Indigenous Australians didn’t engage in intensive, settled agriculture. Their lifeways were nomadic rather than sedentary — which is another way of saying they didn’t structure their whole way of life around living in settled villages, nearby fenced-in paddocks and fields. Instead, they moved about relatively frequently, even as they harvested native grasses, constructed elaborate dams and, in some places, stone houses.
As they moved about their country they also practised firestick farming, using fire to manage different environments. This helped create and sustain the enormous grasslands across the plains of south-eastern Australia — and so helped shape and curate the landscape we recognise today as Australian.
In two very direct ways, the lifeways of Aboriginal peoples created the conditions that subsequent Australian society would build with:
The British–European settler society that established itself after 1788 did so in a physical environment that had been crafted, curated and maintained by Indigenous Australians over many millennia. Those who came after benefitted from the tens of thousands years of sustained occupation by this original nomadic society — and they especially benefitted from the fertile grasslands just perfect for sheep and cattle (see Chapter 7).

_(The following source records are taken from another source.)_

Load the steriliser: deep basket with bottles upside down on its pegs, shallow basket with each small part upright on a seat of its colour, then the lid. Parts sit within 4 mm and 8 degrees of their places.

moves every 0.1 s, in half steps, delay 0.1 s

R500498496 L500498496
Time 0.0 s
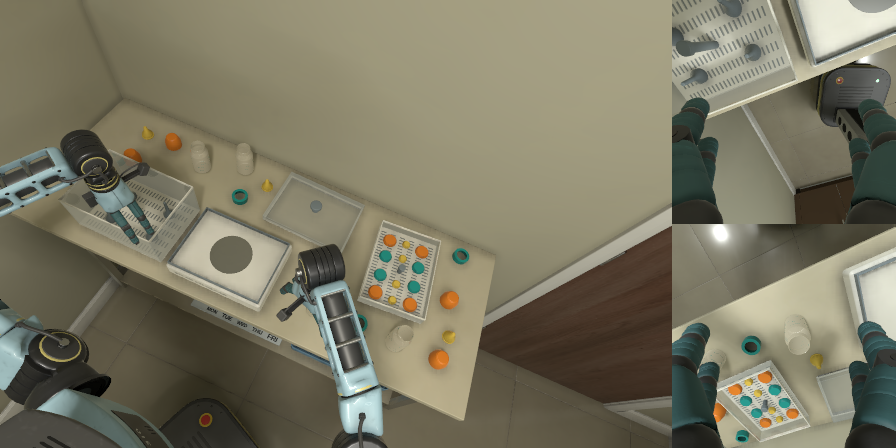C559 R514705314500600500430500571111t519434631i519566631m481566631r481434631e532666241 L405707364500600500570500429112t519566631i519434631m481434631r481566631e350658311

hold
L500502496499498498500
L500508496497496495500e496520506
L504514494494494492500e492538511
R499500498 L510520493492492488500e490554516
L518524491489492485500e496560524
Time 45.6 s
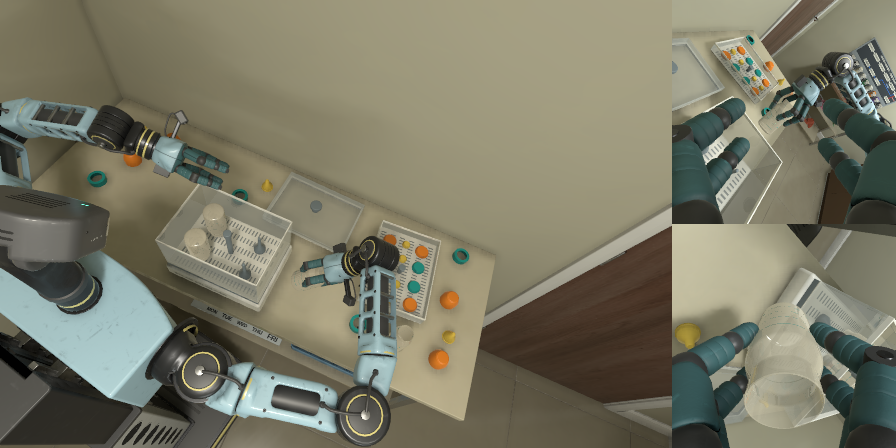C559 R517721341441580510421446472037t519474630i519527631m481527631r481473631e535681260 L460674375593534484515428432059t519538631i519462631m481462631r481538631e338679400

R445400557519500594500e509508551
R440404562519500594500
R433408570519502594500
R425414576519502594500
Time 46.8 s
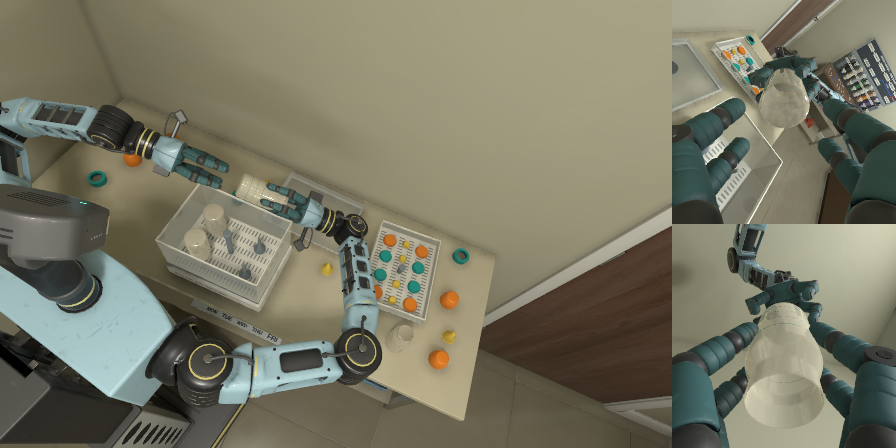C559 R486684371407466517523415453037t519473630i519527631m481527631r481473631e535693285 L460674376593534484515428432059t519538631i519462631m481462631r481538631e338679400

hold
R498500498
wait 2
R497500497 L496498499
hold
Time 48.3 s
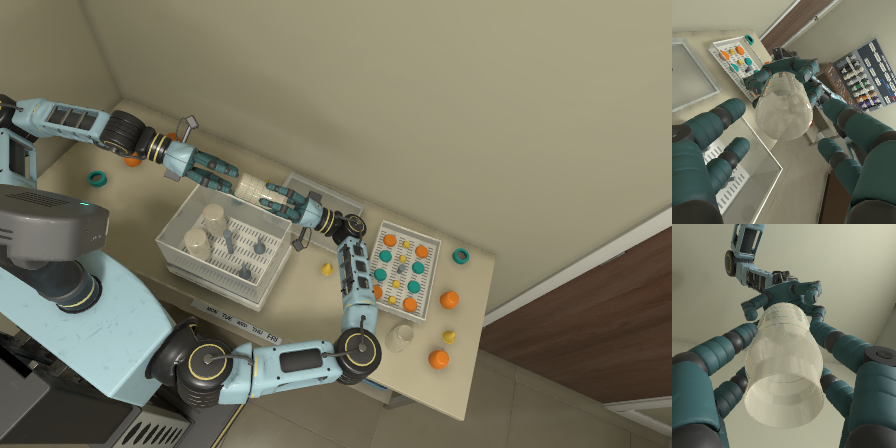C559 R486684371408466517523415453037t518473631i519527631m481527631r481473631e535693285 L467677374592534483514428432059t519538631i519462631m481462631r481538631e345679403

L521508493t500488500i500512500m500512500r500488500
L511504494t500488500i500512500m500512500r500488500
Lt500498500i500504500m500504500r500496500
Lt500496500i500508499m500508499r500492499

When the British first came to Australia, they found a low-population density compared to sedentary agricultural societies in other nearby places. In Polynesia and Maori New Zealand, for instance, fortified villages and more intensive cultivation occurred, which meant that when Europeans arrived any violent resistance could draw on more numbers. Australian nomadic society flourished as a small-scale proliferation of small bands, which left them vulnerable to the really huge numbers and resources settler societies could call upon when they arrived in the 18th and 19th centuries.

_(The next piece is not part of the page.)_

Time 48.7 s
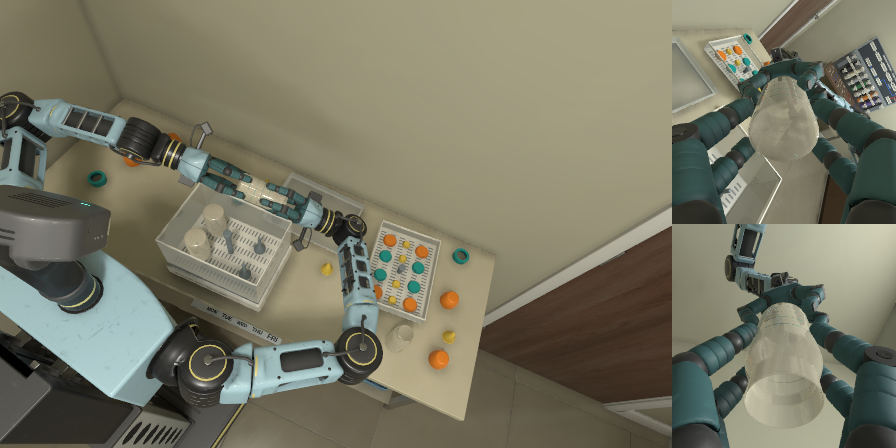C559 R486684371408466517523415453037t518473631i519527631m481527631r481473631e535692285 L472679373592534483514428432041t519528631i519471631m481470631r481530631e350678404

Violent resistance to European invasion in Australia still occurred, of course. Everywhere the frontier extended, violent conflict took place. But in terms of sheer numbers and scale of response, the dice were stacked against the original possessors of the continent.
History without books
Above all, the prehistoric Aboriginals were masters of language. Historians estimate that up to 750 distinct languages existed on the Australian continent when the European settlers arrived (refer to Figure 2-1), which implies that the average person would probably have had to be fluent in quite a few different languages just to get along with his or her neighbours.